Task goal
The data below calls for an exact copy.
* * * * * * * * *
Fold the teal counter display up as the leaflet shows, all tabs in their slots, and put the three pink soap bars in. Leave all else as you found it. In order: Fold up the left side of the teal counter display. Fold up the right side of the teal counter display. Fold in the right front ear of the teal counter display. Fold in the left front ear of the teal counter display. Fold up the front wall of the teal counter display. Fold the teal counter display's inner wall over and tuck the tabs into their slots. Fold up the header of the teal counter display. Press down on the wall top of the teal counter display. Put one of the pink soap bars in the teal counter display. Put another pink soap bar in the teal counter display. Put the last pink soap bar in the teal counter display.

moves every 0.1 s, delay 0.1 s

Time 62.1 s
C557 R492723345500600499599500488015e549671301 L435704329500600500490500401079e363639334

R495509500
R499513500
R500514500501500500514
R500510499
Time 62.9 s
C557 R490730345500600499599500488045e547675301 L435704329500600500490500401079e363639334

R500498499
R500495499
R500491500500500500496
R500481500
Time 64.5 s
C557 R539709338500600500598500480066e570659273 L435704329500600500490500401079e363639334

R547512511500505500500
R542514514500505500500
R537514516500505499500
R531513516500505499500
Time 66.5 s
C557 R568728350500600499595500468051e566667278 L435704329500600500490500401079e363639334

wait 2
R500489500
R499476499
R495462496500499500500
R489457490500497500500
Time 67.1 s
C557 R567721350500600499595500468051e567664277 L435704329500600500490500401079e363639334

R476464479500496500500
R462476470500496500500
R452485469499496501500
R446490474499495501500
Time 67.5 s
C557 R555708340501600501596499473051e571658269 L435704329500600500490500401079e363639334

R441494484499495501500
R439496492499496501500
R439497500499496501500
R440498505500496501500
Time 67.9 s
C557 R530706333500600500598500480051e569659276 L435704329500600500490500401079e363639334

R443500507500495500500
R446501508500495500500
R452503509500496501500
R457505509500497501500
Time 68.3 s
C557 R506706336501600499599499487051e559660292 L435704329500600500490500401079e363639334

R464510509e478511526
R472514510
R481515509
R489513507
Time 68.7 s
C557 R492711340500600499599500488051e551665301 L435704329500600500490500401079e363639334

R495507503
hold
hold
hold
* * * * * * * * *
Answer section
Fold the teal counter display up as the leaflet shows, all tabs in their slots, and put the three pink soap bars in. Leave all else as you found it. In order: Fold up the left side of the teal counter display. Fold up the right side of the teal counter display. Fold in the right front ear of the teal counter display. Fold in the left front ear of the teal counter display. Fold up the front wall of the teal counter display. Fold the teal counter display's inner wall over and tuck the tabs into their slots. Fold up the header of the teal counter display. Press down on the wall top of the teal counter display. Put one of the pink soap bars in the teal counter display. Put another pink soap bar in the teal counter display. Put the last pink soap bar in the teal counter display.

moves every 0.1 s, delay 0.1 s

Time 62.1 s
C557 R492723345500600499599500488015e549671301 L435704329500600500490500401079e363639334

R495509500
R499513500
R500514500501500500514
R500510499
Time 62.9 s
C557 R490730345500600499599500488045e547675301 L435704329500600500490500401079e363639334

R500498499
R500495499
R500491500500500500496
R500481500
Time 64.5 s
C557 R539709338500600500598500480066e570659273 L435704329500600500490500401079e363639334

R547512511500505500500
R542514514500505500500
R537514516500505499500
R531513516500505499500
Time 66.5 s
C557 R568728350500600499595500468051e566667278 L435704329500600500490500401079e363639334

wait 2
R500489500
R499476499
R495462496500499500500
R489457490500497500500
Time 67.1 s
C557 R567721350500600499595500468051e567664277 L435704329500600500490500401079e363639334

R476464479500496500500
R462476470500496500500
R452485469499496501500
R446490474499495501500
Time 67.5 s
C557 R555708340501600501596499473051e571658269 L435704329500600500490500401079e363639334

R441494484499495501500
R439496492499496501500
R439497500499496501500
R440498505500496501500
Time 67.9 s
C557 R530706333500600500598500480051e569659276 L435704329500600500490500401079e363639334

R443500507500495500500
R446501508500495500500
R452503509500496501500
R457505509500497501500
Time 68.3 s
C557 R506706336501600499599499487051e559660292 L435704329500600500490500401079e363639334

R464510509e478511526
R472514510
R481515509
R489513507
Time 68.7 s
C557 R492711340500600499599500488051e551665301 L435704329500600500490500401079e363639334

R495507503
hold
hold
hold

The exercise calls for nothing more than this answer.